1. Рекомбинантная белковая молекула, аминокислотная последовательность которой, начиная с N-конца, состоит из остатка метионина, последовательности внеклеточного домена М2 (М2Е) белка вируса гриппа птиц от 2-ой до 24-ой аминокислоты, представленной на фиг.1, и последовательности ядерного антигена вируса гепатита Б (НВС) от 4-й до 149-й аминокислоты, относительно первого метионина в нативном НВС, которая способна образовывать вирусоподобные частицы размером около 30-40 нм.1. A recombinant protein molecule, the amino acid sequence of which, starting from the N-end, consists of a methionine residue, the sequence of the extracellular domain of M2 (M2E) protein of the avian influenza virus from the 2nd to the 24th amino acid shown in figure 1, and the sequence hepatitis B virus antigen (NSA) from the 4th to 149th amino acid, relative to the first methionine in the native NSA, which is capable of forming virus-like particles about 30-40 nm in size.

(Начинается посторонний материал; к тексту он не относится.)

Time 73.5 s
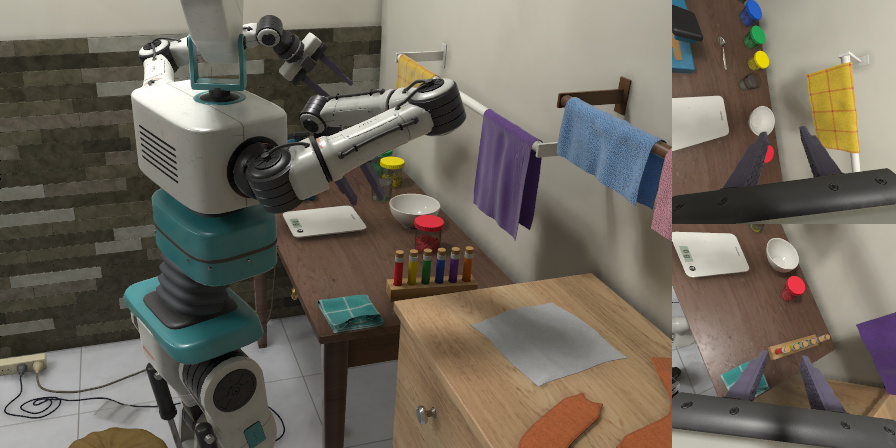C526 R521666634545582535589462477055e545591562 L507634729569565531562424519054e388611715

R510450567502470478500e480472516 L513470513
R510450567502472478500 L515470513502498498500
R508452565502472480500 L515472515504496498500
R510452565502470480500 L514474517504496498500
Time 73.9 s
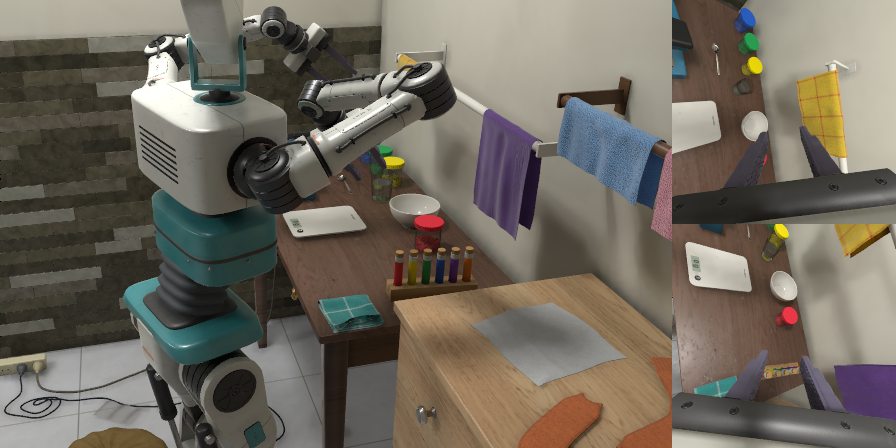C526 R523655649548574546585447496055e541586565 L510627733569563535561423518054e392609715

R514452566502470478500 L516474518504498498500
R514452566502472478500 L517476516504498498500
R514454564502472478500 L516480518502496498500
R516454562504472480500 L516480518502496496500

2. Рекомбинантная нуклеиновая кислота, кодирующая рекомбинантную белковую молекулу по п.1 и состоящая из последовательно расположенных частей: триплета нуклеотидов, кодирующего метионин, нуклеотидной последовательности, соответствующей аминокислотной последовательности фрагмента М2Е, и нуклеотидной последовательности, соответствующей аминокислотной последовательности фрагмента НВС.2. The recombinant nucleic acid encoding the recombinant protein molecule according to claim 1 and consisting of successively arranged parts: a triplet of nucleotides encoding methionine, the nucleotide sequence corresponding to the amino acid sequence of the M2E fragment, and the nucleotide sequence corresponding to the amino acid sequence of the HCV fragment.

3. Рекомбинантный вектор экспрессии, содержащий нуклеиновую кислоту по п.2, оперативно связанную с регуляторными элементами, обеспечивающими ее экспрессию в клетке бактерии Escherichia coli.3. The recombinant expression vector containing the nucleic acid according to claim 2, operatively associated with regulatory elements that ensure its expression in the cell of the bacterium Escherichia coli.

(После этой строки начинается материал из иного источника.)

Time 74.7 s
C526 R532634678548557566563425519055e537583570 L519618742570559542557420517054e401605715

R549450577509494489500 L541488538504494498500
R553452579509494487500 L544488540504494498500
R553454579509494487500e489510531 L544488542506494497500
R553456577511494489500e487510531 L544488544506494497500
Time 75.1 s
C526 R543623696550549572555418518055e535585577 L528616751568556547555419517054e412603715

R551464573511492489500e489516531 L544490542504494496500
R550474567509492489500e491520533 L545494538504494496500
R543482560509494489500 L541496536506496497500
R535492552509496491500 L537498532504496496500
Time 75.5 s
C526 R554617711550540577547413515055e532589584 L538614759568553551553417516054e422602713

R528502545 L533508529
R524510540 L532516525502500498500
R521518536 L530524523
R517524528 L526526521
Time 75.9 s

4. Способ получения эпитопной вакцины против инфекции, вызываемой вирусом гриппа птиц, включающий введение нуклеиновой кислоты по п.2 в клетку бактерии Escherichia coli, продукцию рекомбинантной белковой молекулы в указанной клетке с образованием вирусоподобных частиц, их выделение и смешивание с физиологически приемлемым носителем.4. A method of producing an epitope vaccine against infection caused by avian influenza virus, comprising introducing the nucleic acid according to claim 2 into the cell of the bacterium Escherichia coli, producing a recombinant protein molecule in the specified cell with the formation of virus-like particles, their isolation and mixing with a physiologically acceptable carrier.

5. Вирусоподобная частица, образованная рекомбинантными белковыми молекулами по п.1, предназначенная для использования в качестве компонента вакцины против инфекции, вызываемой вирусом гриппа птиц.5. The virus-like particle formed by the recombinant protein molecules according to claim 1, intended for use as a component of a vaccine against infection caused by avian influenza virus.

6. Вакцина против инфекции, вызываемой вирусом гриппа птиц, включающая вирусоподобные частицы по п.5 и физиологически приемлемый носитель.6. A vaccine against infection caused by avian influenza virus, comprising the virus-like particles according to claim 5 and a physiologically acceptable carrier.

7. Вакцина по п.6, отличающаяся тем, что дополнительно включает адъювант. 7. The vaccine according to claim 6, characterized in that it further includes an adjuvant.